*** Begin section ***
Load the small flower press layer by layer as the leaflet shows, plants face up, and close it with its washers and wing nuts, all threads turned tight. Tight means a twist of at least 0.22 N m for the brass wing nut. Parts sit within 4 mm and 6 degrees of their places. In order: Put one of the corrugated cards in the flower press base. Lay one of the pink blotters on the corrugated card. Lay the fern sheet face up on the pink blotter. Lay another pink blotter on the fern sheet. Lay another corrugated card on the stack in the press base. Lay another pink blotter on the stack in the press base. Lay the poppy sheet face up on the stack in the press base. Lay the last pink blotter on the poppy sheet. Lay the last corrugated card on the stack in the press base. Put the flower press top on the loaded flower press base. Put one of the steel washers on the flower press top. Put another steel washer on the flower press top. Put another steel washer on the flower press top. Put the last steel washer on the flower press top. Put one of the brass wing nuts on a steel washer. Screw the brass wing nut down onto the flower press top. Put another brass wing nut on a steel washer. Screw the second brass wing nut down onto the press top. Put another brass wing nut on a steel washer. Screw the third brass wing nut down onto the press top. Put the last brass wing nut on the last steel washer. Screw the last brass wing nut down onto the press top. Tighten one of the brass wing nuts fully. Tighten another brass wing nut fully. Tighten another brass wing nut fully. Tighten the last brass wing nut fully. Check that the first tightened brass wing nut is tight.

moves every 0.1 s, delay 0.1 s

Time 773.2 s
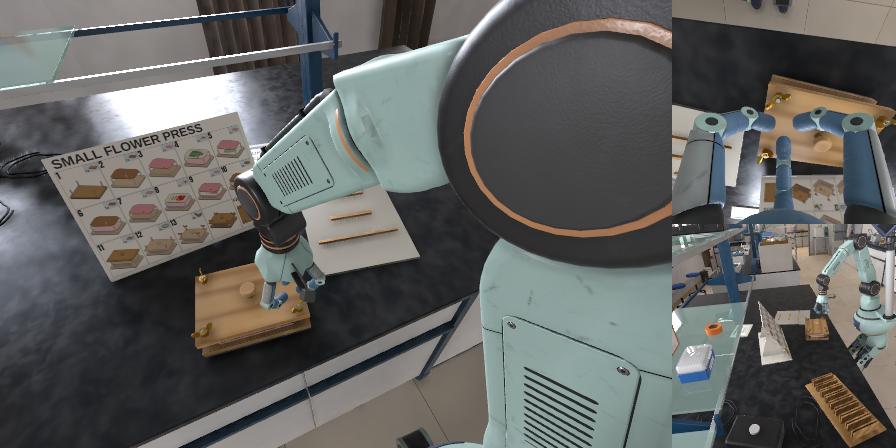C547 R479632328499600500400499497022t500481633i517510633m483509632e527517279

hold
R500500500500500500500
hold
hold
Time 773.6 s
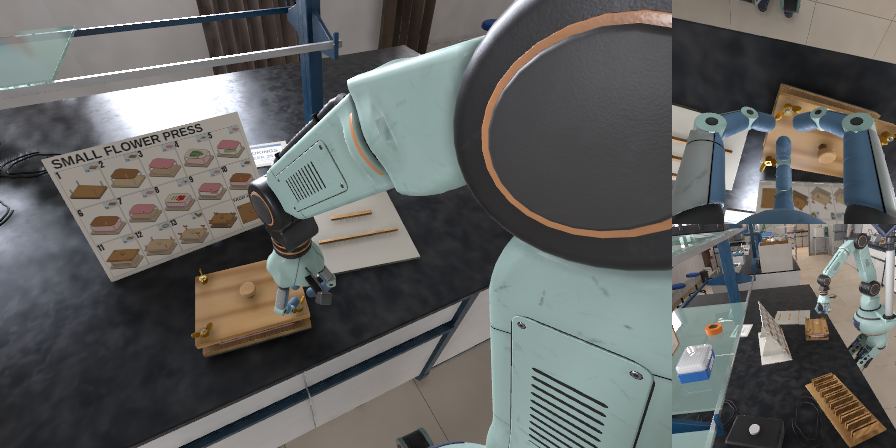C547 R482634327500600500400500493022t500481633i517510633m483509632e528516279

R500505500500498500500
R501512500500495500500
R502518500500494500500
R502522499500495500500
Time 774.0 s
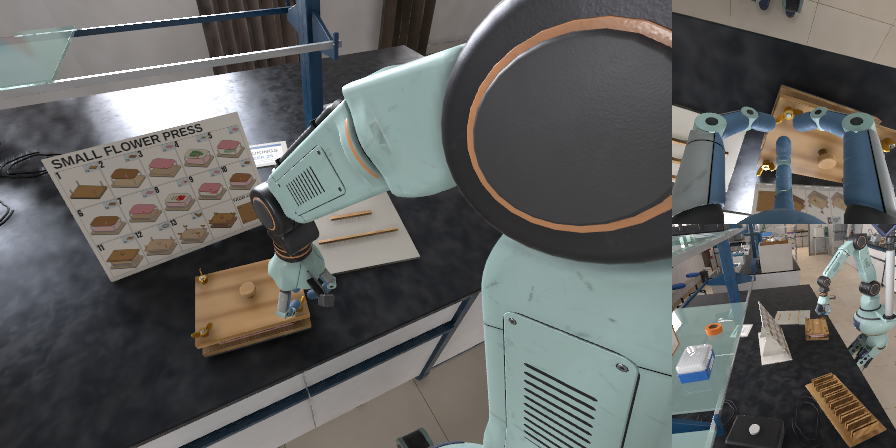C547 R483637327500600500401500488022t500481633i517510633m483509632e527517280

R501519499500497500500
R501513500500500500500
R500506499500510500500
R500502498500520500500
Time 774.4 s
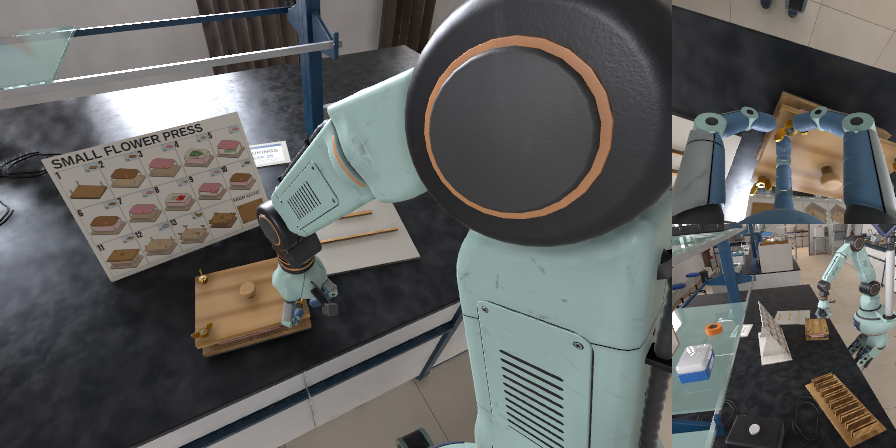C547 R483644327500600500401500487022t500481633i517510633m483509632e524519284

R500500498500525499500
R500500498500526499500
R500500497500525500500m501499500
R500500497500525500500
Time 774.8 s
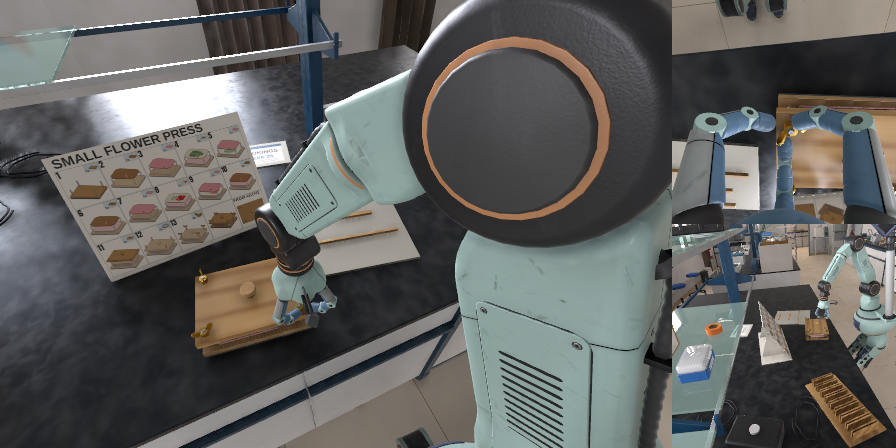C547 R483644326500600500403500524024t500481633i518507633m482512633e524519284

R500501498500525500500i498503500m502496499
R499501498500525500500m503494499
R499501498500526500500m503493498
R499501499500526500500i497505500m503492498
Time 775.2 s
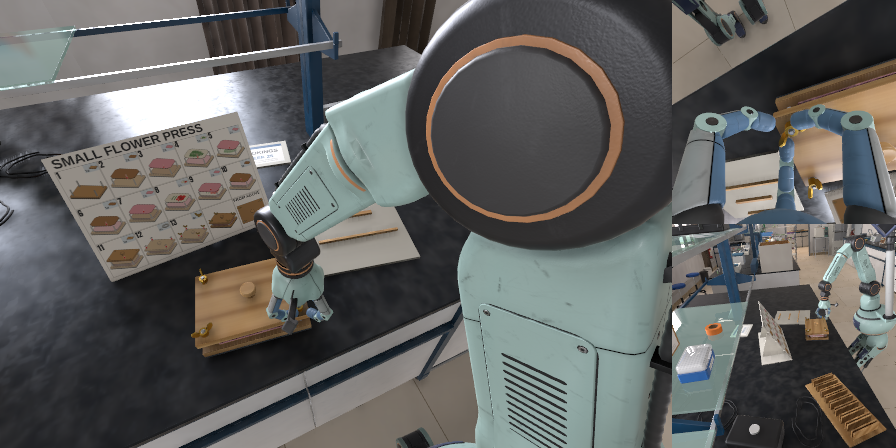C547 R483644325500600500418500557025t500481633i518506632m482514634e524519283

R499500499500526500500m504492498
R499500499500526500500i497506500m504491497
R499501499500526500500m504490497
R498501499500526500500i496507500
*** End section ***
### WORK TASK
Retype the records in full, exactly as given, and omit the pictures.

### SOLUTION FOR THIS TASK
Load the small flower press layer by layer as the leaflet shows, plants face up, and close it with its washers and wing nuts, all threads turned tight. Tight means a twist of at least 0.22 N m for the brass wing nut. Parts sit within 4 mm and 6 degrees of their places. In order: Put one of the corrugated cards in the flower press base. Lay one of the pink blotters on the corrugated card. Lay the fern sheet face up on the pink blotter. Lay another pink blotter on the fern sheet. Lay another corrugated card on the stack in the press base. Lay another pink blotter on the stack in the press base. Lay the poppy sheet face up on the stack in the press base. Lay the last pink blotter on the poppy sheet. Lay the last corrugated card on the stack in the press base. Put the flower press top on the loaded flower press base. Put one of the steel washers on the flower press top. Put another steel washer on the flower press top. Put another steel washer on the flower press top. Put the last steel washer on the flower press top. Put one of the brass wing nuts on a steel washer. Screw the brass wing nut down onto the flower press top. Put another brass wing nut on a steel washer. Screw the second brass wing nut down onto the press top. Put another brass wing nut on a steel washer. Screw the third brass wing nut down onto the press top. Put the last brass wing nut on the last steel washer. Screw the last brass wing nut down onto the press top. Tighten one of the brass wing nuts fully. Tighten another brass wing nut fully. Tighten another brass wing nut fully. Tighten the last brass wing nut fully. Check that the first tightened brass wing nut is tight.

moves every 0.1 s, delay 0.1 s

Time 773.2 s
C547 R479632328499600500400499497022t500481633i517510633m483509632e527517279

hold
R500500500500500500500
hold
hold
Time 773.6 s
C547 R482634327500600500400500493022t500481633i517510633m483509632e528516279

R500505500500498500500
R501512500500495500500
R502518500500494500500
R502522499500495500500
Time 774.0 s
C547 R483637327500600500401500488022t500481633i517510633m483509632e527517280

R501519499500497500500
R501513500500500500500
R500506499500510500500
R500502498500520500500
Time 774.4 s
C547 R483644327500600500401500487022t500481633i517510633m483509632e524519284

R500500498500525499500
R500500498500526499500
R500500497500525500500m501499500
R500500497500525500500
Time 774.8 s
C547 R483644326500600500403500524024t500481633i518507633m482512633e524519284

R500501498500525500500i498503500m502496499
R499501498500525500500m503494499
R499501498500526500500m503493498
R499501499500526500500i497505500m503492498
Time 775.2 s
C547 R483644325500600500418500557025t500481633i518506632m482514634e524519283

R499500499500526500500m504492498
R499500499500526500500i497506500m504491497
R499501499500526500500m504490497
R498501499500526500500i496507500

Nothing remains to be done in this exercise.